The winch on that style of truck is strong enough to rip your rovers rusted chassis in half because of the completely flat tires and seized brakes.

There, fixed it for ya....:D

Artpeck, the truck "looks" good despite the plastic grill and dash...

Terrys
09-03-2010, 06:45 PM
Your correction raises a very basic rover question......so I'm really glad you raised it.
you correct me on the size of the drive shaft bolts. I'm new to this and have yet to have a good grasp on what tools I'll need. I recently studied a rover belonging to a friend, who has used his 2a to plow a very tough driveway and for other farm chores, He has kept it going for years and when I asked him the drive shaft size, he indicated he had very few specialized tools and managed fine...... and then he noted that he had used a 9/16". I climbed under the truck and confirmed it seemed to fit well (there was a little play but I might not have noticed if I hadn't been attentive).

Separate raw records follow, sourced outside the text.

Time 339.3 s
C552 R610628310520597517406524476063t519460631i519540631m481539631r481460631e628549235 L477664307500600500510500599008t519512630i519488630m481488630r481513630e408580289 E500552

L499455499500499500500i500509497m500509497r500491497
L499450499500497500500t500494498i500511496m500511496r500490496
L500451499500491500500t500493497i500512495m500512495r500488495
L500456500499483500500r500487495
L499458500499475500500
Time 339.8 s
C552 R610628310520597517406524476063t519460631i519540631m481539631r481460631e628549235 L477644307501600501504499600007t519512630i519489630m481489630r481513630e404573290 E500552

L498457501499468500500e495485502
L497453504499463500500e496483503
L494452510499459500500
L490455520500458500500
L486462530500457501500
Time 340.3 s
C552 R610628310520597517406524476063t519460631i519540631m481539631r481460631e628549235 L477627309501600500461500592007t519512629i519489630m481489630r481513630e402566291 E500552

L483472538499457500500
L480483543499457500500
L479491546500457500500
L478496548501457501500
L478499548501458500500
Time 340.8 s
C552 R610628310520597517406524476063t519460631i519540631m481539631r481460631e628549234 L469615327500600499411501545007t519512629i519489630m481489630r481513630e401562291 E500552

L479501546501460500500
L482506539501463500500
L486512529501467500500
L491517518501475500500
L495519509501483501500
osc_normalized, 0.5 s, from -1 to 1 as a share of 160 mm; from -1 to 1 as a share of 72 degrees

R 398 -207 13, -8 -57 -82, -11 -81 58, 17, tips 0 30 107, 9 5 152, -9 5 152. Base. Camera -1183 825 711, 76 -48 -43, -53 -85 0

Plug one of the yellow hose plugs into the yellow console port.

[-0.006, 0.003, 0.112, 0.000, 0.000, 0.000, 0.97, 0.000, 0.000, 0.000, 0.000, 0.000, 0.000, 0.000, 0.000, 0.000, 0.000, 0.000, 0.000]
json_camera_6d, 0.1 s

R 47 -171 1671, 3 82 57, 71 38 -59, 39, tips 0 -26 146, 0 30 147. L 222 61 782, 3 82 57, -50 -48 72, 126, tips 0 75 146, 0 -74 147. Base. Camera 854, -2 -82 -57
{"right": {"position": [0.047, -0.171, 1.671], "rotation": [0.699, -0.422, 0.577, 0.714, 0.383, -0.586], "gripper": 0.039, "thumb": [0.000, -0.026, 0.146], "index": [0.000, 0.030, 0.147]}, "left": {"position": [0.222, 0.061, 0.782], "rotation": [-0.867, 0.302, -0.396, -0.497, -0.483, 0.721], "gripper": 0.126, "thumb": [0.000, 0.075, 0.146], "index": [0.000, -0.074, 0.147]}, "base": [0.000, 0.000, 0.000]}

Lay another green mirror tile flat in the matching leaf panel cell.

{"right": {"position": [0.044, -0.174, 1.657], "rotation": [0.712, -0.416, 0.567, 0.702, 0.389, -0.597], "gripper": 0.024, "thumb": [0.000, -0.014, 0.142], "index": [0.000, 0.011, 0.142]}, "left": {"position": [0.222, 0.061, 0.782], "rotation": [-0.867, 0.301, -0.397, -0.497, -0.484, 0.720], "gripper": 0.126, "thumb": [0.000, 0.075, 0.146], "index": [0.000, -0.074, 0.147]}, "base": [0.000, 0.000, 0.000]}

How specialized are the sizes and tools?
thanks.
It isn't so much a 'rover question', just generally accepted practice. Bolt sizes are determined by their shank diameter X thread (SAE and BS are either fine or coarse, and metric by the thread pitch)
The same size bolt can have different head and nut wrench sizes. There are "Heavy" headed bolts which are generally one size up from standard head sizes. There are many Whitworth bolts and nuts on theese trucks too, like the six nuts that hold the Ebrake drum, as an example. Whitworth wrenches aren't easily found (Proto and Snap-ON still sell them) if an SAE wrenches seems to fit, but loose, try using a six point instead of a 12 point box (or socket) so you don't just end up rounding out the flats.

LR Max
09-04-2010, 10:06 AM
I must say, that rover is in better condition that I originally thought. Normally you find old rovers tucked back in the woods with doors half hanging off, deer living in them, etc.

This one actually seems like a good candidate.

artpeck
09-04-2010, 10:40 AM
One owner from new. Interior is actually spotless. 31k documented miles. Obviously there will always be surprises but so far so good.